A slice of SRAM is associated to each level based on the expected number of prefixes at that level. Each subtree is allocated  $2^{s+1}$  locations with the next-hop data which include the output port addresses. The relative address of a subtree within the SRAM slice allocated to its level, equals the subtree address in the FPGA memory of the associated level module (which also equals the index of the register with the corresponding subtree prefix in the same module). This relative address of the subtree within the memory allocated for its level is determined by the match logic in the highest level module that contains the prefix of the given IP address. This highest level determines the memory slice. Finally, the subtree processor of the highest level module finds the longest prefix for the given IP address, and it determines the exact address of the SRAM location within the memory slice dedicated to this subtree.

#### III. PERFORMANCE ANALYSIS

Our goal for the PFL implementation is to fit it onto the low-cost FPGAs. The PFL design was developed using Quartus II 8.1 software. Design was implemented and tested on the chip from the Altera Cyclone II and III families, for IPv4 and IPv6 addresses, respectively. The stride length was taken to be s=8. Besides the previously described design, its modification was also implemented and tested. In this modified design only the leaf nodes of the subtrees are memorized (like in the classic multibit trie algorithms), so the memory requirements, for both the FPGA memory and SRAM are 50% lower. However, downside of this modification is the slower update processing, since one update can affect more then one node. Namely, when one node is deleted or added, several leaves might need to be deleted or added as a result.

For the higher level modules, estimation of the required memory resources is needed. As shown in some papers [5], [15], for IPv4, the lengths of most prefixes fall in the range from 16 to 24, so the largest memory is needed for the level 3 module that contains the subtrees with prefixes whose lengths are from 17 to 24. We examined the implementation of the routing tables reported by IIT on their web page [17]. These routing tables contained from 32.5K entries (prefixes) to 143K entries. We also wrote a program that gave us the number of subtrees at each level for different routing tables, so that we could analyze the implementations of these routing tables on the FPGA chip. For the inspected set of the routing tables, the highest number of the level 3 subtrees was 911, and for the level 4 subtrees was 52. The memory will be allocated to different levels of the routing table according to

these experimental results.
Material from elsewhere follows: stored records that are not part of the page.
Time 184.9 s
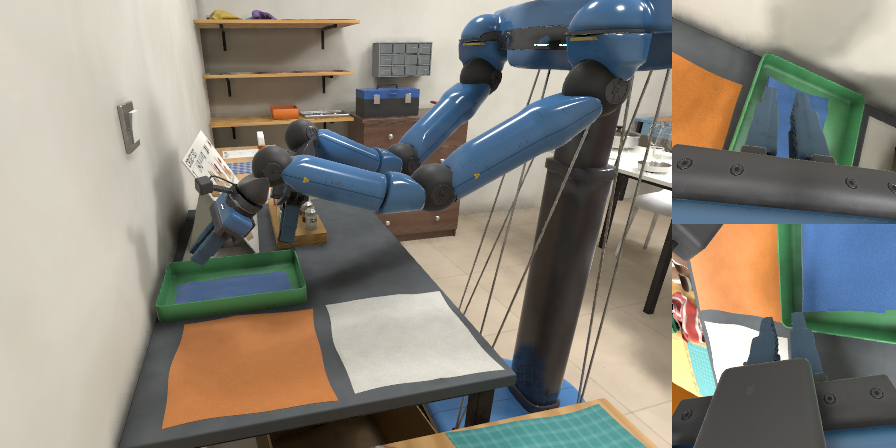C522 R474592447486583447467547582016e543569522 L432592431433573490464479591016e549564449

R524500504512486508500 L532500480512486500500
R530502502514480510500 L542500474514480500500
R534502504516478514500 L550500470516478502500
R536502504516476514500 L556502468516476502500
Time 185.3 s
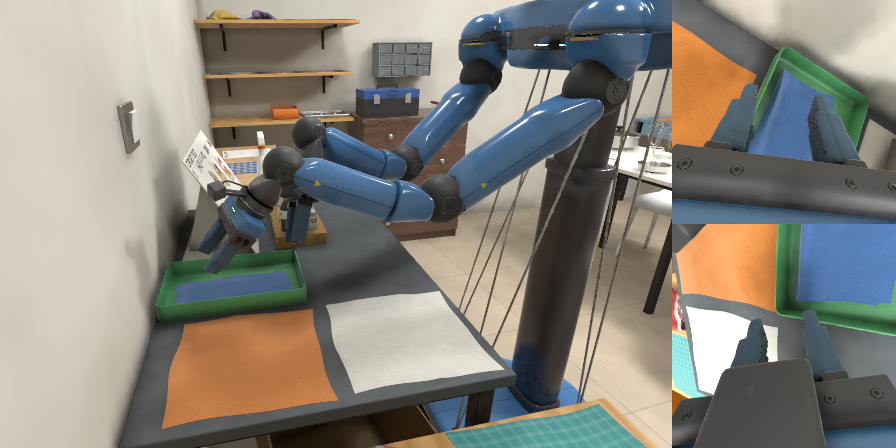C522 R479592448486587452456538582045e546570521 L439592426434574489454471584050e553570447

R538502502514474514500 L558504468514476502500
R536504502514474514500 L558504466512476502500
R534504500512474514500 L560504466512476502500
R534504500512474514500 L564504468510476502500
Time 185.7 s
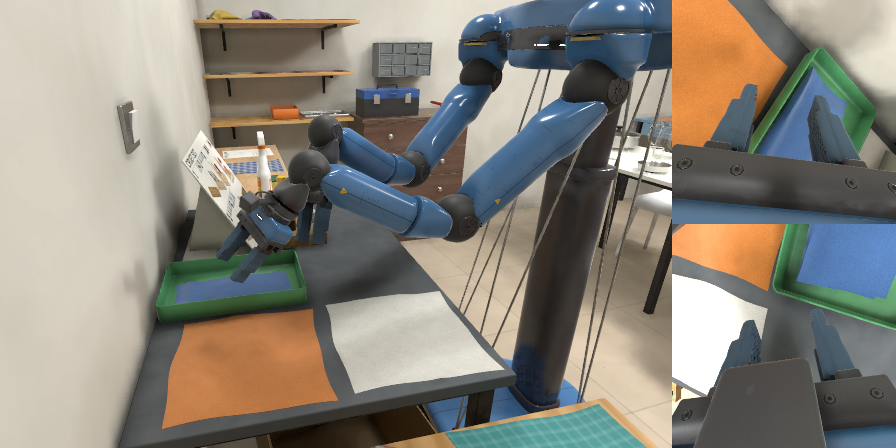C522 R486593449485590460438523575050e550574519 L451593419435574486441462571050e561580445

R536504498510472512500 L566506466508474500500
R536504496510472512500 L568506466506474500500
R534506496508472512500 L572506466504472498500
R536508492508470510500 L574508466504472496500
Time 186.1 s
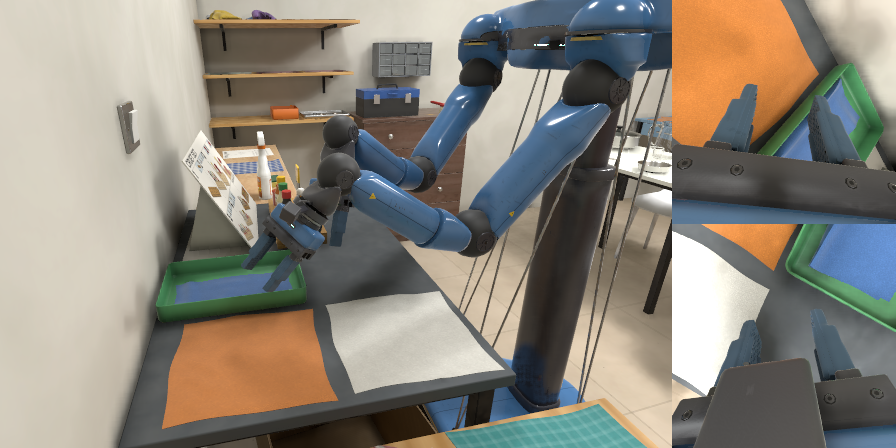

The correct functioning of the PFL design was confirmed for these examples. Alternatively, the memory allocation to different levels can be made adaptive. Namely, a mechanism can be implemented to change the memory allocation whenever some slice of the memory starts to fill up, i.e. the number of prefixes in this slice exceeds a specified value.

Table I shows the performance of the design for the reported routing tables of various sizes. In particular, Table I shows the resource requirements and the maximum clock speed as the performance measures. Since the pipelining is used, results are acquired in every cycle, so the lookup completion time is  $T_{MIN} = 1/f_{MAX}$ , and is also given in the table. One can see that the worst case results lookup time is 34ns, which corresponds to, approximately, 29 millions lookups per second. Such fast lookup can be completed even for the shortest IP packets whose length is 64B and the speed is 10Gb/s, i.e. whose duration is 50ns. Since the update process is as fast as the search process, the lookup time isn't much affected by the lookup table updates because they are occuring much less frequently than the lookups themselves. Using the higher performance FPGAs would increase the clock speed, thus making the PFL implementation even faster. Further speeding up can be achieved by running multiple instances of the PFL algorithms in parallel. Table I gives also the required FPGA resources such as the number of logic elements, registers, and memory bits. This table also presents the number of SRAM locations, where the location width is  $L_W = 8$  or 16, depending on how many bits are needed for the output port ID.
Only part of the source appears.